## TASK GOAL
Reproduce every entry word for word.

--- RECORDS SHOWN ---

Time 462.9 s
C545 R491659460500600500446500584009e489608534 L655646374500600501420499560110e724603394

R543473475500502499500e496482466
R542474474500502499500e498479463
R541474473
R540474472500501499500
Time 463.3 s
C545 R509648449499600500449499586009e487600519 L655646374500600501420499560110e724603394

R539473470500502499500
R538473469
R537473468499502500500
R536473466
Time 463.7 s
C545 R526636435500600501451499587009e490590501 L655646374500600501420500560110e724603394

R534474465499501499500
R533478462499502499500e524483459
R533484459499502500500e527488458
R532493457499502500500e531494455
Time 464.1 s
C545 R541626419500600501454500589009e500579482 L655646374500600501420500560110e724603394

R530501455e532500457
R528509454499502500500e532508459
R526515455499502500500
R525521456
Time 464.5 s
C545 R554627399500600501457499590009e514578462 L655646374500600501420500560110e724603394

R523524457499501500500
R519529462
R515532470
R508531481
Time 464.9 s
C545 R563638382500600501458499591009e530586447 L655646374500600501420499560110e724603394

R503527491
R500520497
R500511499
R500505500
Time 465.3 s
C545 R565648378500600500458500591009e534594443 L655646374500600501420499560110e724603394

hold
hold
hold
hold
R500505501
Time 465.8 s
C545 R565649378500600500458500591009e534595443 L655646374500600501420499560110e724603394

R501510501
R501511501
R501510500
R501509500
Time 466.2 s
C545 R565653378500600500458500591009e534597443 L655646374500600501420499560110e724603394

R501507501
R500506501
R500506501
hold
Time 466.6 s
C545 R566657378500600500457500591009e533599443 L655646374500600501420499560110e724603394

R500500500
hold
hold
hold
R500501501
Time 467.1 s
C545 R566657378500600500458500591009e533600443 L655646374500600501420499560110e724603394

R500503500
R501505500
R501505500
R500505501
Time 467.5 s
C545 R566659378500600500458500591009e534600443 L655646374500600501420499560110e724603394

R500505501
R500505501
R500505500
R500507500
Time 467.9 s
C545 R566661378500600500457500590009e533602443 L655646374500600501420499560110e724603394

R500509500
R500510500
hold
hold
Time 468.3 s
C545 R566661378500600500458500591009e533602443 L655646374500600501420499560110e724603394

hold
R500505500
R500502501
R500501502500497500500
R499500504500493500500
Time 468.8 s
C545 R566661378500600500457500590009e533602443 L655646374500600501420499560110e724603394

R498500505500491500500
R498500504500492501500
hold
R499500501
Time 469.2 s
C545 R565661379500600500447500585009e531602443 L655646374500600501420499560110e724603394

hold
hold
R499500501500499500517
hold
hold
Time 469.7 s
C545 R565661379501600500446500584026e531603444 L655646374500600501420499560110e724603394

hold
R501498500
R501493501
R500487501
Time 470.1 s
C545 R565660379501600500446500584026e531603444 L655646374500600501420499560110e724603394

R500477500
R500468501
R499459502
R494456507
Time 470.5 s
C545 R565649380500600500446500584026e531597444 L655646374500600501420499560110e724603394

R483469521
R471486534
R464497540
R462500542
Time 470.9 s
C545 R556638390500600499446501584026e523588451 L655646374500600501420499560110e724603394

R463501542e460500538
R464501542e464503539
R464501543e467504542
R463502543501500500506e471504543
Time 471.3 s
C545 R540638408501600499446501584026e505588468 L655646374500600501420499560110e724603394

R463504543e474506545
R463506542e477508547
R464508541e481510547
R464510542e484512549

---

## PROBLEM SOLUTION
Time 462.9 s
C545 R491659460500600500446500584009e489608534 L655646374500600501420499560110e724603394

R543473475500502499500e496482466
R542474474500502499500e498479463
R541474473
R540474472500501499500
Time 463.3 s
C545 R509648449499600500449499586009e487600519 L655646374500600501420499560110e724603394

R539473470500502499500
R538473469
R537473468499502500500
R536473466
Time 463.7 s
C545 R526636435500600501451499587009e490590501 L655646374500600501420500560110e724603394

R534474465499501499500
R533478462499502499500e524483459
R533484459499502500500e527488458
R532493457499502500500e531494455
Time 464.1 s
C545 R541626419500600501454500589009e500579482 L655646374500600501420500560110e724603394

R530501455e532500457
R528509454499502500500e532508459
R526515455499502500500
R525521456
Time 464.5 s
C545 R554627399500600501457499590009e514578462 L655646374500600501420500560110e724603394

R523524457499501500500
R519529462
R515532470
R508531481
Time 464.9 s
C545 R563638382500600501458499591009e530586447 L655646374500600501420499560110e724603394

R503527491
R500520497
R500511499
R500505500
Time 465.3 s
C545 R565648378500600500458500591009e534594443 L655646374500600501420499560110e724603394

hold
hold
hold
hold
R500505501
Time 465.8 s
C545 R565649378500600500458500591009e534595443 L655646374500600501420499560110e724603394

R501510501
R501511501
R501510500
R501509500
Time 466.2 s
C545 R565653378500600500458500591009e534597443 L655646374500600501420499560110e724603394

R501507501
R500506501
R500506501
hold
Time 466.6 s
C545 R566657378500600500457500591009e533599443 L655646374500600501420499560110e724603394

R500500500
hold
hold
hold
R500501501
Time 467.1 s
C545 R566657378500600500458500591009e533600443 L655646374500600501420499560110e724603394

R500503500
R501505500
R501505500
R500505501
Time 467.5 s
C545 R566659378500600500458500591009e534600443 L655646374500600501420499560110e724603394

R500505501
R500505501
R500505500
R500507500
Time 467.9 s
C545 R566661378500600500457500590009e533602443 L655646374500600501420499560110e724603394

R500509500
R500510500
hold
hold
Time 468.3 s
C545 R566661378500600500458500591009e533602443 L655646374500600501420499560110e724603394

hold
R500505500
R500502501
R500501502500497500500
R499500504500493500500
Time 468.8 s
C545 R566661378500600500457500590009e533602443 L655646374500600501420499560110e724603394

R498500505500491500500
R498500504500492501500
hold
R499500501
Time 469.2 s
C545 R565661379500600500447500585009e531602443 L655646374500600501420499560110e724603394

hold
hold
R499500501500499500517
hold
hold
Time 469.7 s
C545 R565661379501600500446500584026e531603444 L655646374500600501420499560110e724603394

hold
R501498500
R501493501
R500487501
Time 470.1 s
C545 R565660379501600500446500584026e531603444 L655646374500600501420499560110e724603394

R500477500
R500468501
R499459502
R494456507
Time 470.5 s
C545 R565649380500600500446500584026e531597444 L655646374500600501420499560110e724603394

R483469521
R471486534
R464497540
R462500542
Time 470.9 s
C545 R556638390500600499446501584026e523588451 L655646374500600501420499560110e724603394

R463501542e460500538
R464501542e464503539
R464501543e467504542
R463502543501500500506e471504543
Time 471.3 s
C545 R540638408501600499446501584026e505588468 L655646374500600501420499560110e724603394

R463504543e474506545
R463506542e477508547
R464508541e481510547
R464510542e484512549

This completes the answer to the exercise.